LISZT: Piano Sonata in B Minor; Mazeppa; Mephisto Waltz – Felix Ardanaz, piano – Orpheus

by | Mar 26, 2015 | Classical CD Reviews

LISZT: Piano Sonata in B Minor; Mazeppa; Mephisto Waltz – Felix Ardanaz, piano – Orpheus OR 3906-1828, 50:30 (6/7/14) *****:

Among the last pupils of Alicia de Larrocha, Spanish virtuoso Felix Ardanaz (b. 1989) addresses the titanic solo pieces of Franz Liszt (rec. 16-17 September 2010) with grand style.  Ardanaz manages to convey in the 1853 B Minor Sonata both the epic passions and tumultuous energies in the Faust tale, but no less the suavely sculptured tenderness – Quasi Adagio – that infiltrates the score with an eros that would appeal to such a kindred spirit as Scriabin. The sheer flexibility of the Ardanaz trill warrants a hearing, besides the manic thunder of the transitions and the insistence on the pedal Ds in the bass. The music’s eventual move to Liszt’s favorite “spiritual” (Andante sostenuto) key of F-sharp Major proves the “point” of the spiritual journey, as the music evolves from a ground motif that assumes the permutations Liszt learned from his absorption of scores from Beethoven and Schubert. His realization of the Grandioso version of the theme quite sweeps us away, as vocal as it is dramatic. The fugal section, Allegro energico, combines Bach counterpoint with Liszt’s ironic stretti, in lovely, articulately clear definition, culminating a towering Piu mosso expression of the main theme. The Prestissimo section simply staggers the ear. Ardanaz renews our own convictions that the Liszt Sonata embodies one of the wonders of Romantic repertory.

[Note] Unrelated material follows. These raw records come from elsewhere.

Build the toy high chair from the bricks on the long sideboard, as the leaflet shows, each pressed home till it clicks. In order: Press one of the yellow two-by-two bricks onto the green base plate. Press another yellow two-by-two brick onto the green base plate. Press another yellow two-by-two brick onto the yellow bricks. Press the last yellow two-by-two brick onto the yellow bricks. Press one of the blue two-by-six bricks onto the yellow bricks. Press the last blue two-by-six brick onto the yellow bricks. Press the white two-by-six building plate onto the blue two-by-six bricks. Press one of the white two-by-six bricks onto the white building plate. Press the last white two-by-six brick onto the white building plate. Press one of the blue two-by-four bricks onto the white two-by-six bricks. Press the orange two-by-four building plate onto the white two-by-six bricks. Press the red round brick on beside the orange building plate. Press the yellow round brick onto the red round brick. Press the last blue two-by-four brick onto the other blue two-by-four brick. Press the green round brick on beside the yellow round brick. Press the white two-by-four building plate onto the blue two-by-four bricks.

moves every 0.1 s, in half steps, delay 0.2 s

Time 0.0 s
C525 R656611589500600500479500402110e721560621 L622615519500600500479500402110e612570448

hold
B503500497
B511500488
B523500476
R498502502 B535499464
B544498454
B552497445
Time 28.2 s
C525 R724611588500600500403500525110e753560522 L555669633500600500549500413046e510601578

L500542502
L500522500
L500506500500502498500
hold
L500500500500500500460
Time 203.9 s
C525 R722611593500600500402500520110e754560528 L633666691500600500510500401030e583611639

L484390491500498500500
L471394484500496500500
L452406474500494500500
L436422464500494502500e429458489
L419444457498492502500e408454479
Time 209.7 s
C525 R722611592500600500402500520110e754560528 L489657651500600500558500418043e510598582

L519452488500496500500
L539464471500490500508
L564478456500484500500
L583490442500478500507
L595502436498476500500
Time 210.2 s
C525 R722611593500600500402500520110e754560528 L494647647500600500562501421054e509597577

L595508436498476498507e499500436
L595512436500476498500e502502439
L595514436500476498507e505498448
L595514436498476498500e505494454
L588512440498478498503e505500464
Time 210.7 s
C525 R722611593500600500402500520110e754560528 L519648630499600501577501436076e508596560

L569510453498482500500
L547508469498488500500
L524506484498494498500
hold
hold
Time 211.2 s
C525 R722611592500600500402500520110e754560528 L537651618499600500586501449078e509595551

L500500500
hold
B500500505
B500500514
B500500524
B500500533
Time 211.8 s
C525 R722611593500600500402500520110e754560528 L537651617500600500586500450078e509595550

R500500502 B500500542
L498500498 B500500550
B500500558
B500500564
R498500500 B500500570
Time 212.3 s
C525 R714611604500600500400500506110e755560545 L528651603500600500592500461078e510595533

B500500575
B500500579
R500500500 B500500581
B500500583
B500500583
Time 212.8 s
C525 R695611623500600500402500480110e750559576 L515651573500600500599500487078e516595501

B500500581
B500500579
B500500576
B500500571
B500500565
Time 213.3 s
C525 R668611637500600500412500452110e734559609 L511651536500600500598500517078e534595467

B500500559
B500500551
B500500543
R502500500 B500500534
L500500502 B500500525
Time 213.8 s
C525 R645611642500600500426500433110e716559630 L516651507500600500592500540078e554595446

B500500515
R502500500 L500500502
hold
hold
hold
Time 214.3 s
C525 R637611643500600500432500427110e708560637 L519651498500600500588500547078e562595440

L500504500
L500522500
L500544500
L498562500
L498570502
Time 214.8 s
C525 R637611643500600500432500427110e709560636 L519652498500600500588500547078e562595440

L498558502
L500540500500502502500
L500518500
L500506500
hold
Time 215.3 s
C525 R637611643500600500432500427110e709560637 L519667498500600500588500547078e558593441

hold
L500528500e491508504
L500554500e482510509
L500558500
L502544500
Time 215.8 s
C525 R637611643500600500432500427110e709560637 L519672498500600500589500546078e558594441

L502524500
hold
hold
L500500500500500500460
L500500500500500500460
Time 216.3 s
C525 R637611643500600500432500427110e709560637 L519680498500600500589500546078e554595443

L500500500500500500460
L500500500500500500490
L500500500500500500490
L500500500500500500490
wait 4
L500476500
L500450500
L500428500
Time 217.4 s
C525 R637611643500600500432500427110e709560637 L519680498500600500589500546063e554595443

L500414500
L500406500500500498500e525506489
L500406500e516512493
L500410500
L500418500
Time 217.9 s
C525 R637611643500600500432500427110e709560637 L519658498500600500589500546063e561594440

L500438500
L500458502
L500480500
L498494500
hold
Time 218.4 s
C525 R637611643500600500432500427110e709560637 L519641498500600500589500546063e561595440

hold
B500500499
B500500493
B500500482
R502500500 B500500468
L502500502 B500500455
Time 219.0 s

I first heard the Transcendental Etude No. 4 in D minor “Mazeppa” in a transferred historic performance of Moritz Rosenthal. The musical portrait of the Cossack hero lashed to a horse’s back for having had an affair with Countess Theresa, originally depicted in literature by Lord Byron, conveys staggering power in Liszt. The thundering of the horse’s hooves, staccatissimo, test the dexterity and endurance of the index and fourth fingers, which must compete with thirds and octaves in massive leaps. The mass of Ardanaz’s chromatic scales, interrupted by more liquid arpeggios, certainly rivals, for sheer magnitude of sonic propulsion, anything we know from prior performances by Cziffra and Bolet. The Allegro deciso section bursts with hectic, massive energy. The finale indulges Liszt’s innate sense of the grandiloquent as Mazeppa experiences an apotheosis, falling and then rising into glory.

The pungent fifths that open the Mephisto Waltz No. 1 prove mother’s milk to Ardanaz, who takes the succeeding hurdles of octaves and explosive leaps at a wildly single bound.  Mephisto seizes a fiddle from a lethargic practitioner at a village inn and invokes a sensual waltz for Faust and Gretchen. The lilting passion in digital dialogue that follows conveys the mounting tension and subsequent consummation of the lovers, whose embrace signifies the capture of Faust’s immortal soul. Ardanaz relishes every chord and trill that embellish the wild dance, sweet nightingale’s song, and feverish culmination of the Goethe epic by way of Nikolaus Lenau. Ardanaz takes the final pages to a thrilling climax, culminating in broken chords and waves of percussive octaves, the “voluptuous waves of love,” according to the poet. The keyboard sound of the Ardanaz Steinway D literally shimmers in “orchestral” effects, courtesy of recording engineer Juanan Ros. We don’t realize the performance has been “live” until the audience sails into ecstatic convulsions.